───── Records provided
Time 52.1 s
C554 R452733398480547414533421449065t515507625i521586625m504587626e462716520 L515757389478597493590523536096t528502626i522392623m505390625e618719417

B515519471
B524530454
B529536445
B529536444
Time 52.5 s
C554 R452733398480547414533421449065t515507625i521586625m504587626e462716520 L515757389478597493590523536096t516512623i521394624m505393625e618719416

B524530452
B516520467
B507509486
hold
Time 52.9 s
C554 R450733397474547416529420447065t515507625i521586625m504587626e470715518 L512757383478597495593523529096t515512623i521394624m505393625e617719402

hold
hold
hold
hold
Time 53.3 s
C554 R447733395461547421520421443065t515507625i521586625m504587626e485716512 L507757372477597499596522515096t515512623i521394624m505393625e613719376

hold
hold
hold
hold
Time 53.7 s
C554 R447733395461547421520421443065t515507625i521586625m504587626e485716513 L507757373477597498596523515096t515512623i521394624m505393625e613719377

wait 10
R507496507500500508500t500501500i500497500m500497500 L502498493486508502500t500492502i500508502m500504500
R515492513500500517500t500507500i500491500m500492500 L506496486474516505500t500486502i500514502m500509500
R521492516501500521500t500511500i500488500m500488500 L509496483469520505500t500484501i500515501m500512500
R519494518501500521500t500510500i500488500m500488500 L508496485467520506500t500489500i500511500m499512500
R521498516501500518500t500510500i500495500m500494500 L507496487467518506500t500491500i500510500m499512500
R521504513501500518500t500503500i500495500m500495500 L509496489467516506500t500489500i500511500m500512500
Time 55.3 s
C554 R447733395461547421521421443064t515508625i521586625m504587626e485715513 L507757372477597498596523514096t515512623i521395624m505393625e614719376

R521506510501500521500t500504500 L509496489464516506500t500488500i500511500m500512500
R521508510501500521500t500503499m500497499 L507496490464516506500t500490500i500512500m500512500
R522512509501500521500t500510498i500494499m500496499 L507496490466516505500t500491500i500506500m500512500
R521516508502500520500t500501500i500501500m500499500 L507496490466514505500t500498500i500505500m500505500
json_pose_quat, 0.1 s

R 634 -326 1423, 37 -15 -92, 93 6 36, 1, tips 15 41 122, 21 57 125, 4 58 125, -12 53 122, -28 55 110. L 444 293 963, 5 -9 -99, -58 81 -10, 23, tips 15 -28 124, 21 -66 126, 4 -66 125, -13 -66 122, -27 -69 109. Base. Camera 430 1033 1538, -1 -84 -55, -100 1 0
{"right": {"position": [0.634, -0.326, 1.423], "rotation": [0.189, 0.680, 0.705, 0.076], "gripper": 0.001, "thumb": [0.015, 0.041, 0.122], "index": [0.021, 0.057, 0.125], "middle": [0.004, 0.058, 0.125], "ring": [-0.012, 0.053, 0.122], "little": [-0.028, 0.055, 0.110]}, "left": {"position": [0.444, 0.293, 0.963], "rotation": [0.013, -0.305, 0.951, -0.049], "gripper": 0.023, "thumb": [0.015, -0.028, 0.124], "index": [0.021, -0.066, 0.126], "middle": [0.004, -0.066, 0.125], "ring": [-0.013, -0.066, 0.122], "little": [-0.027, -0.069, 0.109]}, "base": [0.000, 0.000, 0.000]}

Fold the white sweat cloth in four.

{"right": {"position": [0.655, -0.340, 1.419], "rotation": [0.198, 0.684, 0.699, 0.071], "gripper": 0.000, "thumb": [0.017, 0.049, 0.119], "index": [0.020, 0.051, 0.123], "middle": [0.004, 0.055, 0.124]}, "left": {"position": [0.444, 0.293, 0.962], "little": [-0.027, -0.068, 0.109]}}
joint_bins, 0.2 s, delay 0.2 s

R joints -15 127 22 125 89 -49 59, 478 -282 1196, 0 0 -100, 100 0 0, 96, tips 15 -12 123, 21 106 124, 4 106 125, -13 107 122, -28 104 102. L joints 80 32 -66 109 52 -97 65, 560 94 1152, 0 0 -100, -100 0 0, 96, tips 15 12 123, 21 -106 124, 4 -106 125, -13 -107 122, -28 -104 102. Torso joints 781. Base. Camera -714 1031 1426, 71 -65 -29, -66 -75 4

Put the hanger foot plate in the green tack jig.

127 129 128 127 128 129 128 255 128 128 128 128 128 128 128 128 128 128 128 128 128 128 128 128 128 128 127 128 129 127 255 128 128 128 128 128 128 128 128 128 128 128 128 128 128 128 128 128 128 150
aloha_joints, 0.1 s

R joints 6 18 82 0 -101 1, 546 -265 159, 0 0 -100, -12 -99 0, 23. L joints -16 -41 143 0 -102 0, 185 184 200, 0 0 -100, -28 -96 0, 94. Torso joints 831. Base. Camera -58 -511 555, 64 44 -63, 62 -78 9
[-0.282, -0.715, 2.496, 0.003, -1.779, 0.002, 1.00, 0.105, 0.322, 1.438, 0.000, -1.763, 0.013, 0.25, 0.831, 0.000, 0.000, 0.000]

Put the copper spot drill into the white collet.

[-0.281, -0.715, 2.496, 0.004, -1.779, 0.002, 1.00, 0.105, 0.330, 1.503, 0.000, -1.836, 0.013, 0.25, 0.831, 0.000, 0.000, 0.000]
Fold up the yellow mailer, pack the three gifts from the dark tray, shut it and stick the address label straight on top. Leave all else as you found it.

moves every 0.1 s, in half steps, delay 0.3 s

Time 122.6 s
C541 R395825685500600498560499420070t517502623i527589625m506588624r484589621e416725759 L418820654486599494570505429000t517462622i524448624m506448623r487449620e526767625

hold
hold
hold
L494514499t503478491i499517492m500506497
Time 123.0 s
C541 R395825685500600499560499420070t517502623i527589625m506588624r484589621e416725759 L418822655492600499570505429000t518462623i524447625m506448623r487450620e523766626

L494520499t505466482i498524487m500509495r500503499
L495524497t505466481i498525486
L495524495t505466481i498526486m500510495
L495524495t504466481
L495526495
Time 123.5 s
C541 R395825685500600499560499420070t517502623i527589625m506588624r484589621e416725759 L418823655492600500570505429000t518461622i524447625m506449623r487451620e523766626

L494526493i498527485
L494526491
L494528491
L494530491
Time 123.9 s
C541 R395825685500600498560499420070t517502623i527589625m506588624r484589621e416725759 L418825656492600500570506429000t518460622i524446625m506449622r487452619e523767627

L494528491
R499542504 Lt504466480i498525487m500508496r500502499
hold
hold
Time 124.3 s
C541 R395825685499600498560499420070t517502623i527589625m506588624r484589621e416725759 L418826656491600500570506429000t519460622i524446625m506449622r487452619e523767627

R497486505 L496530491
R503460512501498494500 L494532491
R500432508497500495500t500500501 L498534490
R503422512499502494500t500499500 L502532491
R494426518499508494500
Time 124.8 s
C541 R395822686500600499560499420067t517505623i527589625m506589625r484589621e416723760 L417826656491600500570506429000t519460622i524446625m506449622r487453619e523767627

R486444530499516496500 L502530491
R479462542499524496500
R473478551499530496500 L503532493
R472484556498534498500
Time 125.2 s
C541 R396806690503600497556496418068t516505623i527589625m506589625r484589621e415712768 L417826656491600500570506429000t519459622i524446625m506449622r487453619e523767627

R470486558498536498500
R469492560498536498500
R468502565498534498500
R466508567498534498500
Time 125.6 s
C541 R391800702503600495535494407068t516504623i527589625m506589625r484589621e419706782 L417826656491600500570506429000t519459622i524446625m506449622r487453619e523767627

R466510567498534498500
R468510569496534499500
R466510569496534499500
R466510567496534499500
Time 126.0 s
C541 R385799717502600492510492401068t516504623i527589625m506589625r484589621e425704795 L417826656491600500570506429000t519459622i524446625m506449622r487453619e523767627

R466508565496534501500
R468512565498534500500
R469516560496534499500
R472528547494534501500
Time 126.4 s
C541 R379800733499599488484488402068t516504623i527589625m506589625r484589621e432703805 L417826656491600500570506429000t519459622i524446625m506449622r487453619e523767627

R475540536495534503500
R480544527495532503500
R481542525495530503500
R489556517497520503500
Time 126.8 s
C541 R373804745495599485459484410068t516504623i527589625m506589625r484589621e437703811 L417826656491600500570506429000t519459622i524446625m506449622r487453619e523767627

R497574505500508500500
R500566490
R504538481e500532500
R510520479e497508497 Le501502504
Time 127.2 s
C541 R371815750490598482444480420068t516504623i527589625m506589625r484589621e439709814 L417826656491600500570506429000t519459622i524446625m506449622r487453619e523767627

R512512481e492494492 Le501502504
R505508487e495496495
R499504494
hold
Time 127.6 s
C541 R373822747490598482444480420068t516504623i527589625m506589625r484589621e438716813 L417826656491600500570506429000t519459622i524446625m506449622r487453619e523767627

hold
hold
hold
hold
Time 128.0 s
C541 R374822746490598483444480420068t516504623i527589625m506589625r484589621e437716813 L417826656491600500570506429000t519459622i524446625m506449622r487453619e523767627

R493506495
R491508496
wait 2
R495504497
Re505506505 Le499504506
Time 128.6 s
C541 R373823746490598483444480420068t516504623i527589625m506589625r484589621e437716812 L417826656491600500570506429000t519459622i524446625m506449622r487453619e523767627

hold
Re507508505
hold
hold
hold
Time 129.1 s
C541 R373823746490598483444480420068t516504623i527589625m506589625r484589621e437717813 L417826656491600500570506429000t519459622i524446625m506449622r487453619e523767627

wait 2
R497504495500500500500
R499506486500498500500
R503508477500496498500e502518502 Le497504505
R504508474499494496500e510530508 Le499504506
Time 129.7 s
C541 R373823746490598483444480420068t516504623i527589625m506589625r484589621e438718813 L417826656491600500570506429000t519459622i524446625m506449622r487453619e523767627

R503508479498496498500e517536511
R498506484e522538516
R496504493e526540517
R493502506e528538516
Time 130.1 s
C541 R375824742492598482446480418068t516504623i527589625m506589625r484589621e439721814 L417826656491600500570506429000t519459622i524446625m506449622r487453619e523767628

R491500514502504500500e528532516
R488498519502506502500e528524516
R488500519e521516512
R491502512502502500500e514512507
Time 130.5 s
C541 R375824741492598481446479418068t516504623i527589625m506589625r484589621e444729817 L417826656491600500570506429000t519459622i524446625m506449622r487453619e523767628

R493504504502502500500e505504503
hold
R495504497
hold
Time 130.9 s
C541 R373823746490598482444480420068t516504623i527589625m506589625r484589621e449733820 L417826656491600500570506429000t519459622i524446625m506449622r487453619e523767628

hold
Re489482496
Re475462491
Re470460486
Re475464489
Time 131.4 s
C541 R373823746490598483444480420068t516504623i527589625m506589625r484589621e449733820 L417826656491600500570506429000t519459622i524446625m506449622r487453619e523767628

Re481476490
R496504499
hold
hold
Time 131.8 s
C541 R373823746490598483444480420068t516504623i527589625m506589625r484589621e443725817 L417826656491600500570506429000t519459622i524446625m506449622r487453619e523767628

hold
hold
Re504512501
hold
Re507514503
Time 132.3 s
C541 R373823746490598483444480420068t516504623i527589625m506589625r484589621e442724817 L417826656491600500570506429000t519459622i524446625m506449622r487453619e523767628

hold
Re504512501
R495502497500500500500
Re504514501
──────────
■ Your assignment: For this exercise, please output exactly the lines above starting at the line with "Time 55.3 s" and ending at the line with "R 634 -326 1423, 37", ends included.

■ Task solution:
Time 55.3 s
C554 R447733395461547421521421443064t515508625i521586625m504587626e485715513 L507757372477597498596523514096t515512623i521395624m505393625e614719376

R521506510501500521500t500504500 L509496489464516506500t500488500i500511500m500512500
R521508510501500521500t500503499m500497499 L507496490464516506500t500490500i500512500m500512500
R522512509501500521500t500510498i500494499m500496499 L507496490466516505500t500491500i500506500m500512500
R521516508502500520500t500501500i500501500m500499500 L507496490466514505500t500498500i500505500m500505500
json_pose_quat, 0.1 s

R 634 -326 1423, 37 -15 -92, 93 6 36, 1, tips 15 41 122, 21 57 125, 4 58 125, -12 53 122, -28 55 110. L 444 293 963, 5 -9 -99, -58 81 -10, 23, tips 15 -28 124, 21 -66 126, 4 -66 125, -13 -66 122, -27 -69 109. Base. Camera 430 1033 1538, -1 -84 -55, -100 1 0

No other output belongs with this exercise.